MasterCardのプリンシパルメンバーでもあり、クレジットカード「ACマスターカード」を発行している。2014年2月現在、マスターカードがライセンスを与えている日本国内唯一の消費者金融事業者である。
概要[編集]
木下恭輔(英語版)の実父、木下政雄(英語版)(1910年明石市生まれ)が、神戸の呉服店で奉公した後、1936年4月2日 神戸・三宮に丸糸呉服店を創業した(木下政雄の個人事業)。1947年ごろから質屋も始め、それが現在のアコムの前身である。その後、1978年にアコムを設立した。
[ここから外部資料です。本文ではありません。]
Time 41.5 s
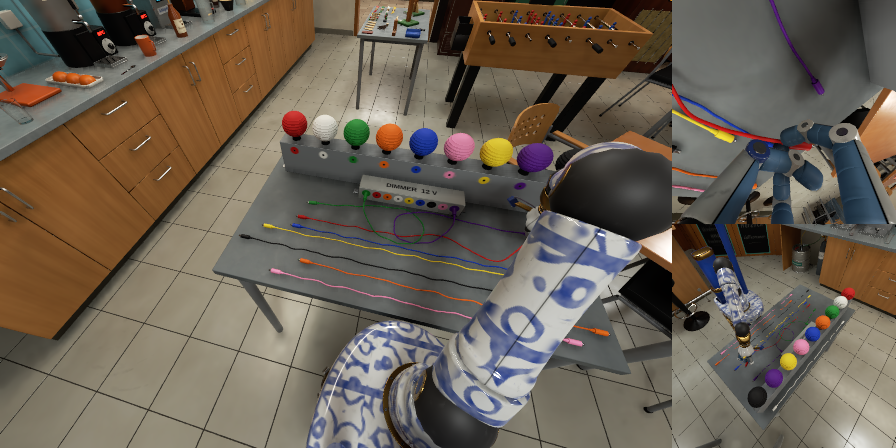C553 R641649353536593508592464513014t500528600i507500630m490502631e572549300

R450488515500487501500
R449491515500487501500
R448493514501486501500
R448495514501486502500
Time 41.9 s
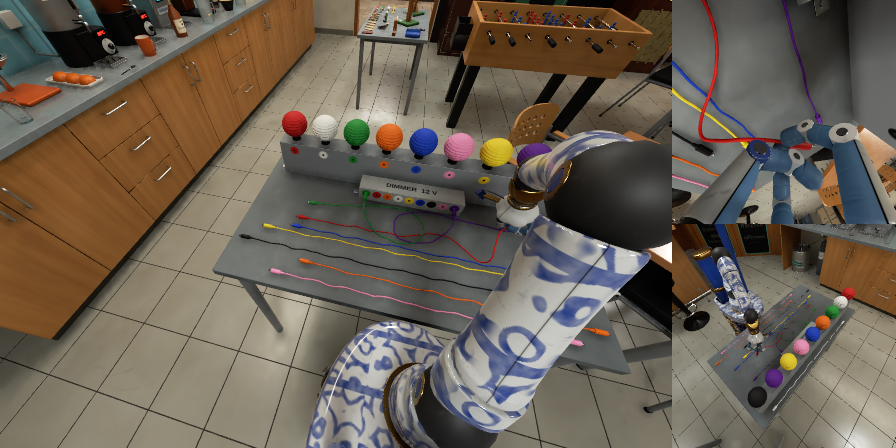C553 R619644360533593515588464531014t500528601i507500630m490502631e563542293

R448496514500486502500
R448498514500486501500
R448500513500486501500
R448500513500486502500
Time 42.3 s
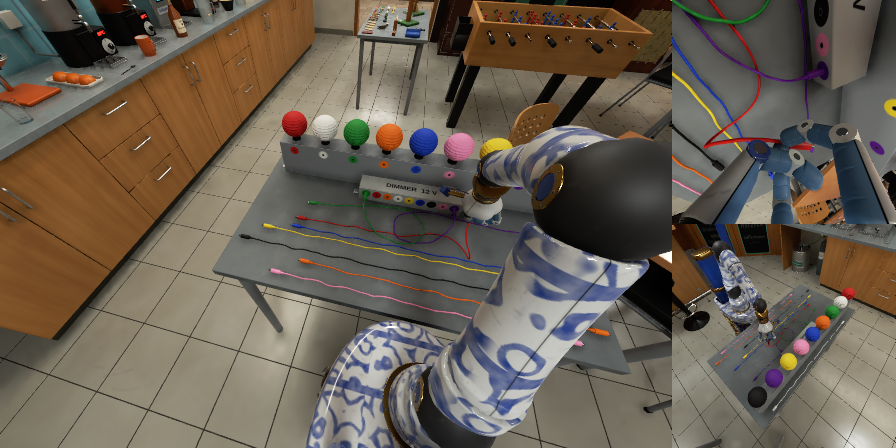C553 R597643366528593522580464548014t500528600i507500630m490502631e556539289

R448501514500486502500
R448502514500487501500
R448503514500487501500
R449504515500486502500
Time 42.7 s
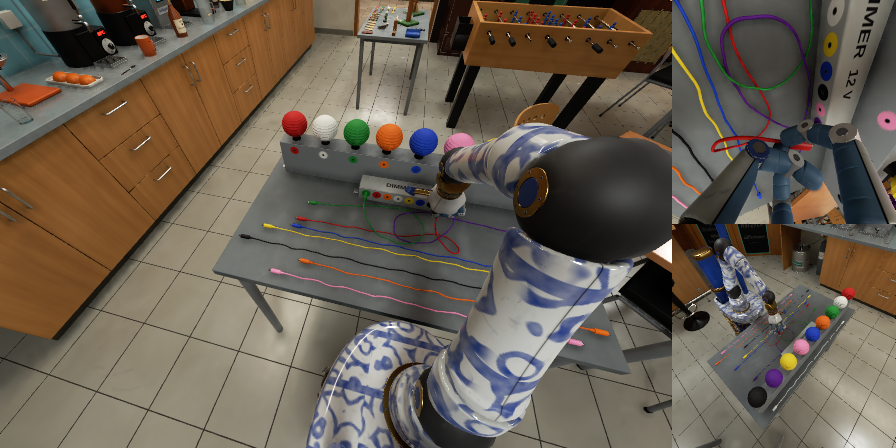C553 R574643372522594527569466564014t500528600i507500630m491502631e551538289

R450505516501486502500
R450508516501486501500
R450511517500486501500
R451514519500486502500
なお、丸糸呉服店はマルイトとなり、現在はマルイト○○ビル称の大規模テナントビル・マンションの賃貸およびホテルモントレを核とする不動産事業を行っており、アコムの関連会社扱いとなっている。 かつては三菱信託銀行がメインバンクであり、その繋がりから東京三菱銀行並びに三菱信託銀行が傘下に入る三菱東京フィナンシャル・グループと、アコム、ディーシーカード並びにジャックスの合弁で、銀行系消費者金融 東京三菱キャッシュワン(後のDCキャッシュワン)を設立し、2002年より事業開始した。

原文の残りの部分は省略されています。